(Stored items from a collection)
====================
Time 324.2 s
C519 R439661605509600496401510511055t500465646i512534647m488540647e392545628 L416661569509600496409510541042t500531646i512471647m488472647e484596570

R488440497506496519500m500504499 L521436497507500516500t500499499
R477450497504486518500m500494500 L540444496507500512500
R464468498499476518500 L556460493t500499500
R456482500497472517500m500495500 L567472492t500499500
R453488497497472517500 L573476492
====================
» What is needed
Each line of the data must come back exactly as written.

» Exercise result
Time 324.2 s
C519 R439661605509600496401510511055t500465646i512534647m488540647e392545628 L416661569509600496409510541042t500531646i512471647m488472647e484596570

R488440497506496519500m500504499 L521436497507500516500t500499499
R477450497504486518500m500494500 L540444496507500512500
R464468498499476518500 L556460493t500499500
R456482500497472517500m500495500 L567472492t500499500
R453488497497472517500 L573476492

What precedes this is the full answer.